Двое просто стоят с легкой улыбкой. Жан-Батист представляет Армана.
– Органист? – спрашивает один из них. – Вы, конечно, играете Куперена?
– Я всех играю, – отвечает Арман.
– Мне хотелось бы немного послушать, – говорит незнакомец, – прежде чем орган сломают. Быть может, сюиту «Парнас».
– Бессмертна лишь музыка, – отвечает Арман.
– Эти люди, – говорит Лафосс, глядя на Жан-Батиста, – лекари. Они будут проводить исследования. Вам следует оказывать им всяческое содействие.
– Эксгумация в таких масштабах, – говорит любитель Куперена, с виду состоятельный и упитанный господин лет пятидесяти, – явление уникальное. Появляется возможность увидеть воочию все стадии разложения, вплоть до последней горсти праха.
– Человеческий путь, – вступает в разговор его коллега, более угловатый и более худощавый, – принято исследовать с момента рождения до момента смерти. От первого вздоха до последнего. Однако благодаря острым скальпелям наших анатомов мы теперь хорошо осведомлены о тех месяцах, что лежим невидимыми в утробе матери. Ваша работа здесь, месье, даст нам наиболее полное представление о нашей судьбе после события, именуемого смертью.
– О судьбе нашего тела, – добавляет первый тоном человека, высказавшего забавную мысль, и указывает туда, где в полумраке горбится алтарь.

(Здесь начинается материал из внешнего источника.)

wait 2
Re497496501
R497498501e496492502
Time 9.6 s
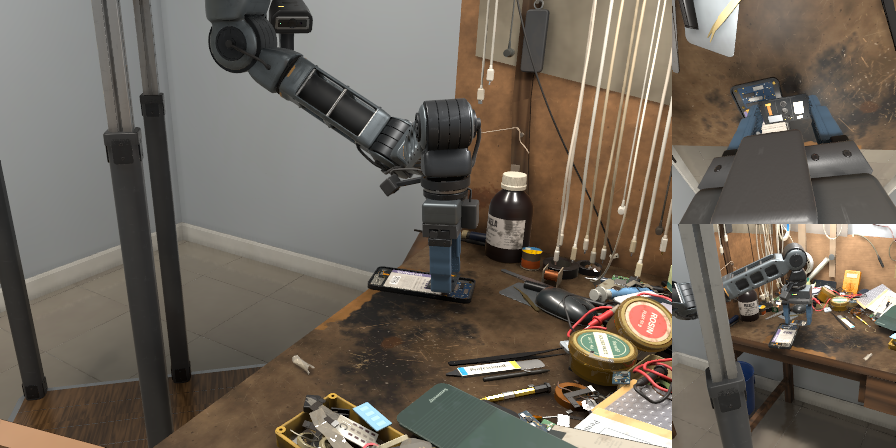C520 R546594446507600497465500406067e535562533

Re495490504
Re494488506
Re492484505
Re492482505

– Именно, – подтверждает второй. – Остальное предоставим мудрости нашей матери-церкви.
– Выделите лекарям помещение, – говорит Лафосс, – чтобы их работе никто не мешал.
Откуда-то сверху, над их головами, раздаются негромкие, но явственно различимые звуки, вероятно, это не что иное, как шорох гнездящихся птиц, но Жан-Батист, поймав взгляд Армана, торопится согласиться на всяческое содействие лекарям. Ему не хочется, чтобы на него вновь обрушился глас отца Кольбера и всем стало ясно, как мало инженер здесь значит.
– В таком случае мы все обсудили, – говорит Лафосс.